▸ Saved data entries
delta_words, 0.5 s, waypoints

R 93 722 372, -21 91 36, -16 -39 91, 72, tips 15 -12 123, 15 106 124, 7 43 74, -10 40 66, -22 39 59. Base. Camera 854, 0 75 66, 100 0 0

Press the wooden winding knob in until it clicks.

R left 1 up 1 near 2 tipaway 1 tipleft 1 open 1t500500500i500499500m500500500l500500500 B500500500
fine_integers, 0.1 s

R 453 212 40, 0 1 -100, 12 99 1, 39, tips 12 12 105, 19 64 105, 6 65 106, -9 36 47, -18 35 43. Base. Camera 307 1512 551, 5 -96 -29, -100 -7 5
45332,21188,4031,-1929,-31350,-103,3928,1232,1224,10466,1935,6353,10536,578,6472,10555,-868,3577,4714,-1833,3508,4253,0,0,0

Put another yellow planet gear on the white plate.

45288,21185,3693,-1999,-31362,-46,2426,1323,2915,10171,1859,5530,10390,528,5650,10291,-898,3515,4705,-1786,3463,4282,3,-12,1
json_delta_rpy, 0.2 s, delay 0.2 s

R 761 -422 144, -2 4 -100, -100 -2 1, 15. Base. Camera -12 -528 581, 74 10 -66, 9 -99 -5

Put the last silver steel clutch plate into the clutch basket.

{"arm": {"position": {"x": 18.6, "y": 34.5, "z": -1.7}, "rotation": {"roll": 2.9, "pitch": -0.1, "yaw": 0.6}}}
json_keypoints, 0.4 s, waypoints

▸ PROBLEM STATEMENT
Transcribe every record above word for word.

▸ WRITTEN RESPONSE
delta_words, 0.5 s, waypoints

R 93 722 372, -21 91 36, -16 -39 91, 72, tips 15 -12 123, 15 106 124, 7 43 74, -10 40 66, -22 39 59. Base. Camera 854, 0 75 66, 100 0 0

Press the wooden winding knob in until it clicks.

R left 1 up 1 near 2 tipaway 1 tipleft 1 open 1t500500500i500499500m500500500l500500500 B500500500
fine_integers, 0.1 s

R 453 212 40, 0 1 -100, 12 99 1, 39, tips 12 12 105, 19 64 105, 6 65 106, -9 36 47, -18 35 43. Base. Camera 307 1512 551, 5 -96 -29, -100 -7 5
45332,21188,4031,-1929,-31350,-103,3928,1232,1224,10466,1935,6353,10536,578,6472,10555,-868,3577,4714,-1833,3508,4253,0,0,0

Put another yellow planet gear on the white plate.

45288,21185,3693,-1999,-31362,-46,2426,1323,2915,10171,1859,5530,10390,528,5650,10291,-898,3515,4705,-1786,3463,4282,3,-12,1
json_delta_rpy, 0.2 s, delay 0.2 s

R 761 -422 144, -2 4 -100, -100 -2 1, 15. Base. Camera -12 -528 581, 74 10 -66, 9 -99 -5

Put the last silver steel clutch plate into the clutch basket.

{"arm": {"position": {"x": 18.6, "y": 34.5, "z": -1.7}, "rotation": {"roll": 2.9, "pitch": -0.1, "yaw": 0.6}}}
json_keypoints, 0.4 s, waypoints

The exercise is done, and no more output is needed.